Progressives are children, and they think that government is everyone's daddy. They need a daddy to lead them around and force the other children to play in ways that are acceptable. They simply don't understand justice, or value individual liberty.
It is true that free people can choose not to patronize bigoted businesses. It's also true that the same free people can petition their government for a redress of grievances and have their voice heard. And they did. And the result was the Civil Rights acts of the 60s.
And yeah yeah yeah, we've all heard the "you think the government is momm/daddy" nonsense before. Save it. The people who think that way are conservatives, not progressives. You're projecting.
We think of government as a tool. Imperfect, often a blunt instrument, easily corrupted, but irreplaceable. Just like the market. Just like the military. Just like academia.
But just that, okay: a tool. Not a parent by proxy. Not a substitute for personal judgment. A tool.

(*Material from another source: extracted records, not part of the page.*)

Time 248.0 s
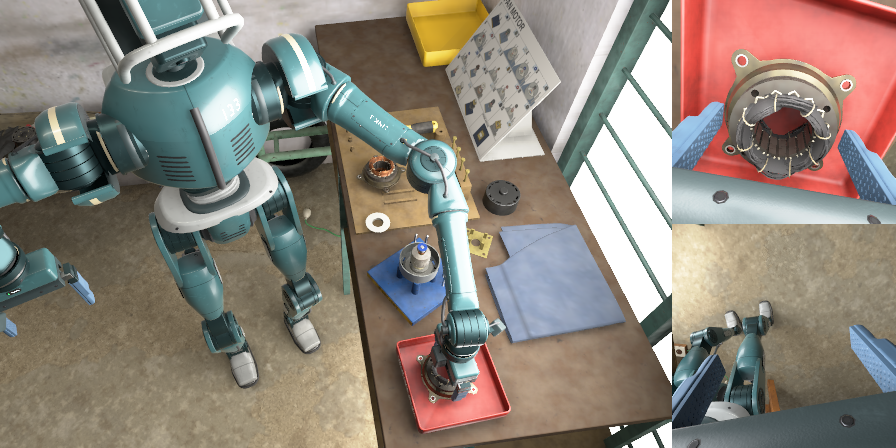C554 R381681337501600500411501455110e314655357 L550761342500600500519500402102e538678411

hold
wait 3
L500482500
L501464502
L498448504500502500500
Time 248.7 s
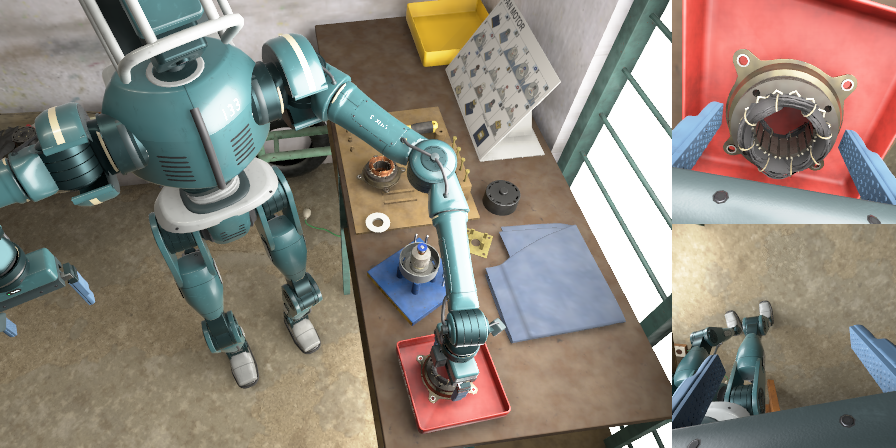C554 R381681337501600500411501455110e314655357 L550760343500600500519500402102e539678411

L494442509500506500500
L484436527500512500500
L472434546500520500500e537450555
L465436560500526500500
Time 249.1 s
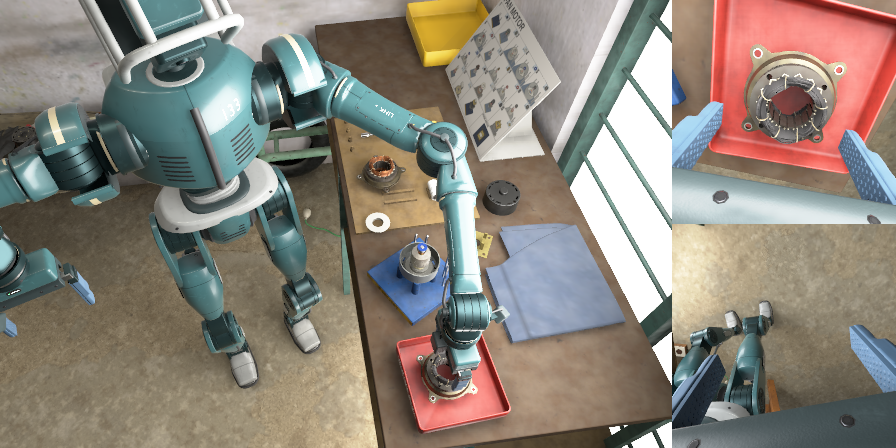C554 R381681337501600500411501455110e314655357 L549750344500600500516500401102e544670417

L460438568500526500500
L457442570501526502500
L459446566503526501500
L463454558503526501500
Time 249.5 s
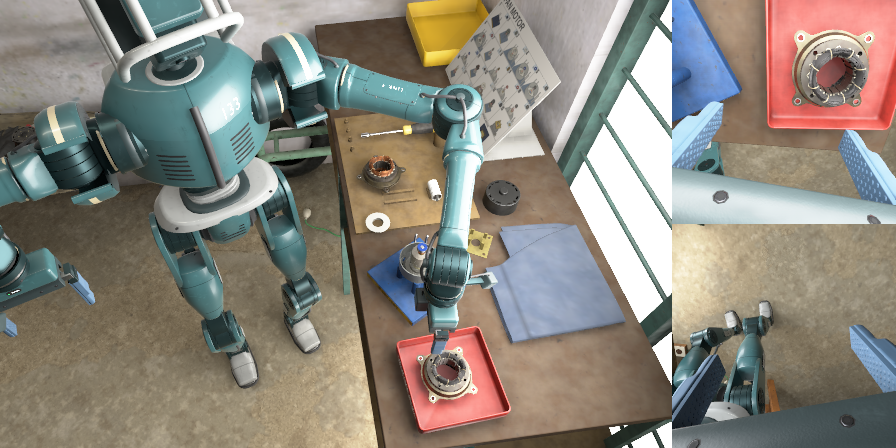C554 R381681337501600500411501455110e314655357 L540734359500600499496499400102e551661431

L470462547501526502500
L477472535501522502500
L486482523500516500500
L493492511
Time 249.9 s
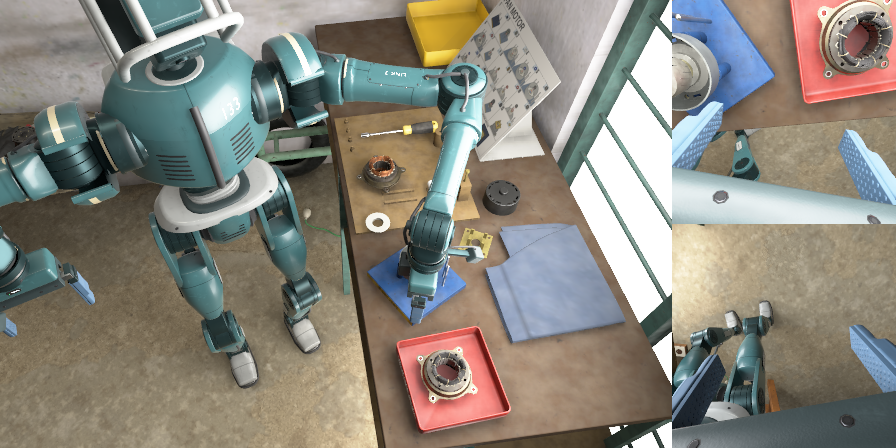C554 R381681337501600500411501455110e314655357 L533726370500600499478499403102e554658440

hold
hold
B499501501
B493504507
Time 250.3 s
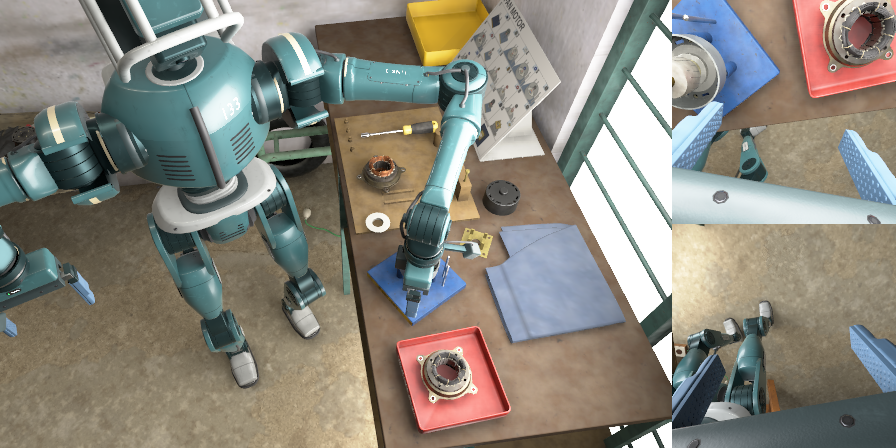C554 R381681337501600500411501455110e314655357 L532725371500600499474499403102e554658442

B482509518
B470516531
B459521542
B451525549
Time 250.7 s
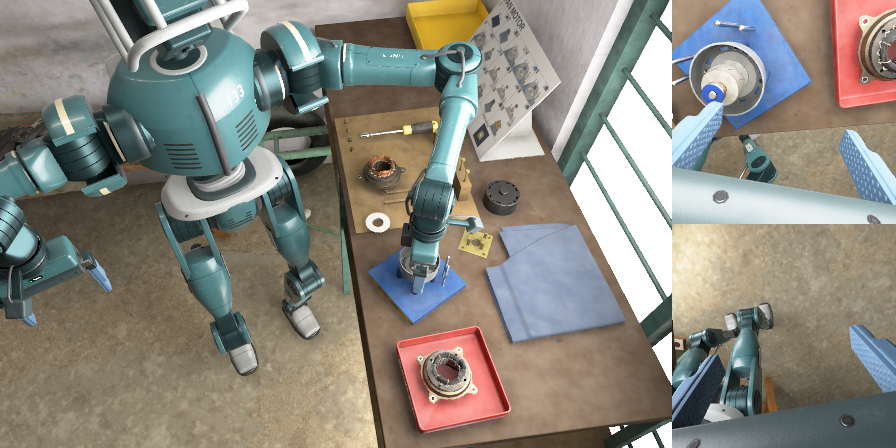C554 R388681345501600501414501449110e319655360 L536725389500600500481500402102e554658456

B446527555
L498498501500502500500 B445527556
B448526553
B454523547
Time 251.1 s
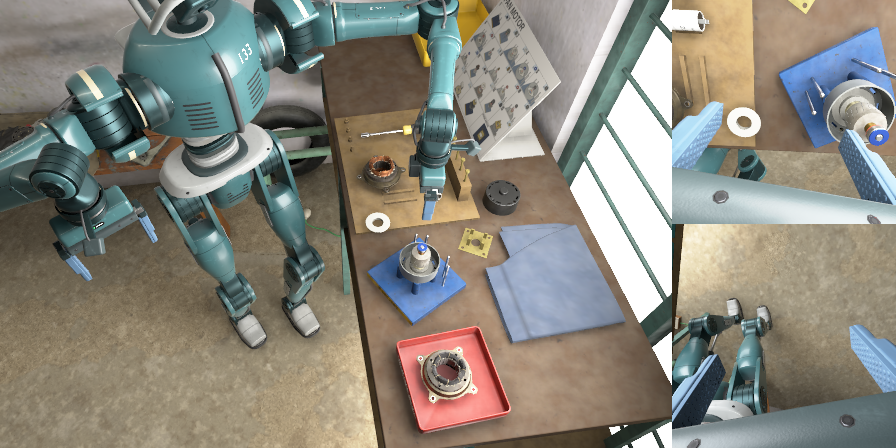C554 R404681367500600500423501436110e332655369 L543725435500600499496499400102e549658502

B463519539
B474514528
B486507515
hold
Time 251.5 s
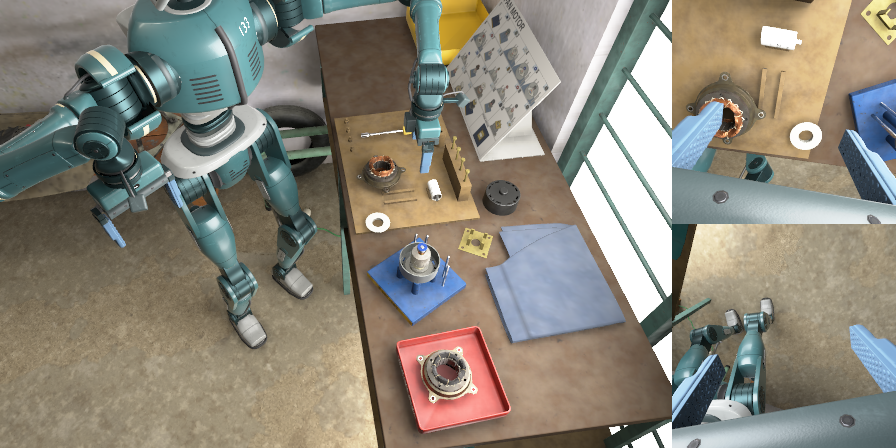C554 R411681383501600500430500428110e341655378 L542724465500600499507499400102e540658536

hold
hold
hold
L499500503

Get over this: we the people decided FORTY SIX YEARS AGO that we are not going to allow businesses that serve the public to discriminate on the basis of race. WE decided it. Not "the government." We the People.
Grow up.
But also important is that, by the late 1960s, after it became increasingly unacceptable, socially, to express racist/segregationist beliefs, segregationists began using code words to support their ideas without - they hoped - being quite so obviously bigoted. That's why Reagan defended states' rights at Philadelphia, Miss.; that was a blatant but coded appeal to the segregationist vote.
Another code was for segregationists to denounce "big government" as too powerful and needing to be limited. Segregationists used libertarian arguments in an effort to thwart the government's ability to defend the rights of a minority. To a considerable degree, segregationists have won the national debate, as many people reflexively criticize the federal government as too powerful, without always understanding the implications of what they're saying or the historical basis for it.
I can't say if Paul is a true libertarian and therefore speaking from ideology, or if he's a covert racist expressing his racism in code language. I just know that he's siding with the segregationists, whether knowingly or not.
I happen to agree with you Danish friend. America doesn't pay substantially less taxes than other countries. When you add in our self-funding of higher education, retirement and health care, we actually pay more, its just distributed in a way that leaves large segments of our population priced out of the market for things like health care, retirement and higher education. America follows this path at its long-term peril, IMHO.
Small government means you'd be paying fees for everything.
There is an amendment process to lawfully change the contract between the government and the governed. The reinterpretation argument is just an example of stupendous hubris by authoritarians who refuse to see any limits on their ability to control the people around them.
Reading the discourse surrounding the adoption of the Constitution one becomes immediately aware of the extent to which the framers were aware of the documents limitations and even of the capacity for later generations to interpret a different meaning from it than what they meant. They were not men intending to write an eternal text.
The Amendment process was intended to be a mechanism to address change but over time the Amendment process has become considerably more difficult than the framers envisioned.
The idea that authoritarians are the only ones that interpret the Constitution is also a lie proven often by supporters of Second Amendment rights who wish to argue that there exists an individual right in the text of the Constitution when it is clear the right is corporate in purpose.
Really?
I think you are confusing fact with opinion.